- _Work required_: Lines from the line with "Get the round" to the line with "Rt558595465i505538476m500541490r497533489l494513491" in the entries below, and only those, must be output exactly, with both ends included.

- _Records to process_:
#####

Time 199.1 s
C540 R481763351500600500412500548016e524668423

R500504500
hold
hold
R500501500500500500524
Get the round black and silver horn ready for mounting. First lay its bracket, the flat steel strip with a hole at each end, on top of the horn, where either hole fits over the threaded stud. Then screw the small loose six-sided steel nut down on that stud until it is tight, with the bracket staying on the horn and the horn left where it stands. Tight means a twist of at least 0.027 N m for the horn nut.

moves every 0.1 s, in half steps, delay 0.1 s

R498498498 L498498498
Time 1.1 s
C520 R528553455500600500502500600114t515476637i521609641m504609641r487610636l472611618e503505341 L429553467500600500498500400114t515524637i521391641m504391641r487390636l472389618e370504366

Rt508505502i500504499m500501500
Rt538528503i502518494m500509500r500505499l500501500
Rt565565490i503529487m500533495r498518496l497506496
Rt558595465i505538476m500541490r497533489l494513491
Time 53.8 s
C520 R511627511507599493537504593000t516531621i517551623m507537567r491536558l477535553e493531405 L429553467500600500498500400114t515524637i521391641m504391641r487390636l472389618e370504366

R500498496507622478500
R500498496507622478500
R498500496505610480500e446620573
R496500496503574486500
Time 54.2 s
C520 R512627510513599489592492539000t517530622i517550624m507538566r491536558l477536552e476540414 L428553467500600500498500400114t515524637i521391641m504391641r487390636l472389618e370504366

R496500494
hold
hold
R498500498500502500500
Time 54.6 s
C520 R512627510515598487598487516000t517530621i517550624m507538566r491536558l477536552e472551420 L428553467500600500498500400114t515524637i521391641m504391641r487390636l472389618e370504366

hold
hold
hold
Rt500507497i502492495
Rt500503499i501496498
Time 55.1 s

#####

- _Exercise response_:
Get the round black and silver horn ready for mounting. First lay its bracket, the flat steel strip with a hole at each end, on top of the horn, where either hole fits over the threaded stud. Then screw the small loose six-sided steel nut down on that stud until it is tight, with the bracket staying on the horn and the horn left where it stands. Tight means a twist of at least 0.027 N m for the horn nut.

moves every 0.1 s, in half steps, delay 0.1 s

R498498498 L498498498
Time 1.1 s
C520 R528553455500600500502500600114t515476637i521609641m504609641r487610636l472611618e503505341 L429553467500600500498500400114t515524637i521391641m504391641r487390636l472389618e370504366

Rt508505502i500504499m500501500
Rt538528503i502518494m500509500r500505499l500501500
Rt565565490i503529487m500533495r498518496l497506496
Rt558595465i505538476m500541490r497533489l494513491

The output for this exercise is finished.